Asger said:
"I'm just an old C/C++ guy" to "Desperate Perl Hacker" is a little more
then I can understand.
Sorry for the shorthand. "Desperate perl hacker" is a bit of slang used
in the XML community to refer to folks -- no matter what language
they're working in -- who are just looking for a quickie solution to a
particular XML task rather than one that actually follows the full XML
architecture. As such, it's a good description of the approach you're
taking.
Nothing wrong with it, within its limits, but it does have limits. And
it isn't a criticism of you, your skills, or even of Perl, but an
observation that you're taking an approach which has built-in
limitations. If the benefits you're gaining are worth accepting those
limits, go for it; that's the difference between computer science and
software engineering (and I'm very much an engineer myself).

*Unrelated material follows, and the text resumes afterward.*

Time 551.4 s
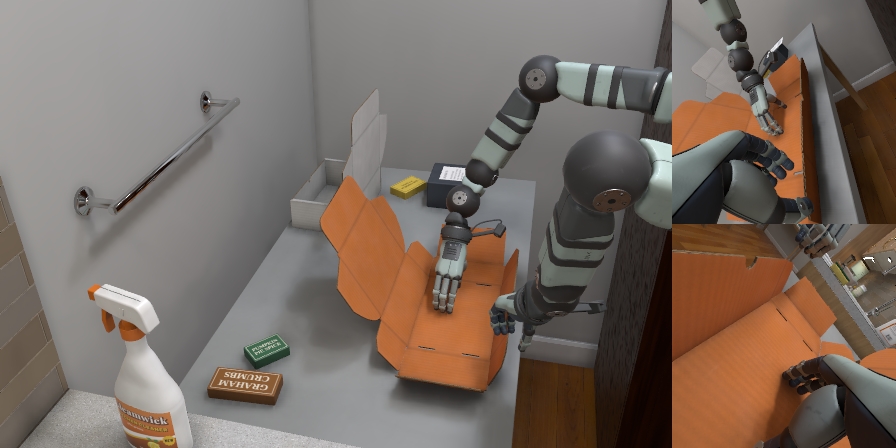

For instance empty tags like these:
<TagName></TagName>
<TagName/>
are not allowed in the files that I am working with. So I catch these as
errors and report them, which a normal parser wouldn't do.
For what it's worth, most of us would implement that in the application
layer rather than the parser. Same result, slightly different
partitioning, probably about the same performance.
As I said: De gustibus non disputandum est. Your solution isn't the one
I'd take given what you've told us. That doesn't mean it's the wrong
one; it does mean that I know my advice to you isn't going to be a good
fit for what you're trying to do and the way you've chosen to do it.
Customized XML parsers can indeed yield a performance gain; IBM has
demonstrated (and patented) some optimizing technology that
automatically produces a highly tuned parser for a particular set of
expected documents. So if you really do know this is going to be the
critical bottleneck in your system, by all means hack it as necessary.